Hyperparameter Search for Neural Networks

The performance of a model depends on the choice of hyperparameters. The following example demonstrates how the BiGRU model performs differently on the EUR-Lex data set with two parameter sets. Datasets can be downloaded from the LIBSVM datasets.

Direct Trying Some Parameters

First, train a BiGRU model with the default configuration file with a little modification on the learning rate. Some important parameters are listed as follows.

learning_rate: 0.001
network_config:
  embed_dropout: 0.4
  post_encoder_dropout: 0.4
  rnn_dim: 512
  rnn_layers: 1

The training command is:

python3 main.py --config example_config/EUR-Lex/bigru_lwan.yml

After training for 50 epochs, the checkpoint with the best validation performance is stored for testing. The average P@1 score on the test data set is 80.36%.

Next, the learning_rate is changed to 0.003 while other parameters are kept the same.

learning_rate: 0.003
network_config:
  embed_dropout: 0.4
  post_encoder_dropout: 0.4
  rnn_dim: 512
  rnn_layers: 1

By the same training command, the P@1 score of the second parameter set is about 78.65%, which is 2% lower than the first one. This demonstrates the importance of parameter selection.

For more striking examples on the importance of parameter selection, you can see this paper.

Grid Search over Parameters

In the configuration file, we specify a grid search on the following parameters.

learning_rate: ['grid_search', [0.003, 0.001, 0.0003]]
network_config:
  embed_dropout: ['grid_search', [0, 0.2, 0.4, 0.6, 0.8]]
  post_encoder_dropout: ['grid_search', [0, 0.2, 0.4]]
  rnn_dim: ['grid_search', [256, 512, 1024]]
  rnn_layers: 1
embed_cache_dir: .vector_cache

We set the embed_cache_dir to .vector_cache to avoid downloading pre-trained embeddings repeatedly for each configuration.

Then the training command is:

python3 search_params.py --config example_config/EUR-Lex/bigru_lwan_tune.yml

The process finds the best parameter set of learning_rate=0.0003, embed_dropout=0.6, post_encoder_dropout=0.2, and rnn_dim=256.

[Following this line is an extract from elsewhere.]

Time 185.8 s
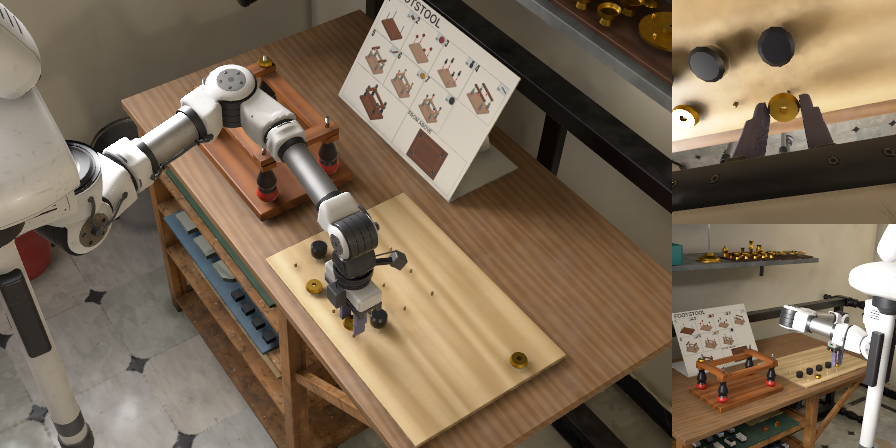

After the search process, the program applies the best parameters to obtain the final model by adding the validation set for training. The average P@1 score is 81.99% on the test set, better than the result without a hyperparameter search. Note that after obtaining the best hyperparameters, we combine training and validation sets to train a final model for testing. For more details about ‘re-training’, please refer to the Re-train or not section.

Re-train or not

In the Grid Search over Parameters section, we split the available data into training and validation sets for hyperparameter search. For methods like SVM, they usually train the final model with the best hyperparameters by combining the training and validation sets. This approach maximizes the utilization of information for model learning, and we refer to it as the “re-train” strategy.

Since re-training is usually beneficial, we have incorporated the strategy into search_params.py. When hyperparameter search is done, the re-training process will be automatically executed by default, like the case in section Grid Search over Parameters.

Though not recommended, you can use the argument --no_retrain to disable the re-training process.

python search_params.py --config example_config/EUR-Lex/bigru_lwan.yml --no_retrain

By doing so, the model achieving the best validation performance during parameter search will be returned. In this case, the P@1 performance with re-training shows an improvement of approximately 2% compared to the performance without re-training. The following test results illustrate the advantages of the re-training.

Methods

Macro-F1

Micro-F1

P@1

P@5

wo/ re-training after hyperparameter search

22.95

56.37

80.08

56.24

w/ re-training after hyperparameter search

24.43

57.99

81.99

57.57

In a different scenario, if you want to skip the parameter search but still wish to re-train the model with your chosen hyperparameters, we will provide an example of how to do this.

Let’s train a BiGRU model using the configuration file used in the Direct Trying Some Parameters section, where the learning rate is set to 0.001. Please note that because the validation set is not specified in the configuration file, the training dataset is partitioned into a training set and a validation subsets to assess the performance at each epoch.

python main.py --config example_config/EUR-Lex/bigru_lwan.yml

Using the model obtained at the epoch of the best validation PR@5, the test performance is:

Macro-F1

Micro-F1

P@1

P@5

20.79

54.91

80.36

53.89

To get the epoch with the best validation performance, the following code snippet reads the log, extracts the performance metrics for each epoch, and identifies the optimal epoch:

import json
import numpy as np

with open('your_log_path_for_the_first_step.json', 'r') as r: # the log file which records the configuration and validation performance of each epoch is saved in the 'runs' directory by default.
    log = json.load(r)
log_metric = np.array([l[log["config"]["val_metric"]] for l in log["val"]])
optimal_idx = log_metric.argmax() # if your validation metric is loss, use np.argmin() instead.
best_epoch = optimal_idx.item() + 1
print(best_epoch)

In this case, the optimal epoch should be 42. We then specify --merge_train_val to include the validation set for training and specify the number of epochs by --epochs. Note that options explicitly defined override those in the configuration file. Because of no validation set, only the model at the last epoch is returned.

python main.py --config example_config/EUR-Lex/bigru_lwan.yml --epochs 42 --merge_train_val

Similar with the last case, the test performance improves after re-training:

Macro-F1

Micro-F1

P@1

P@5

22.65

57.06

83.10

56.34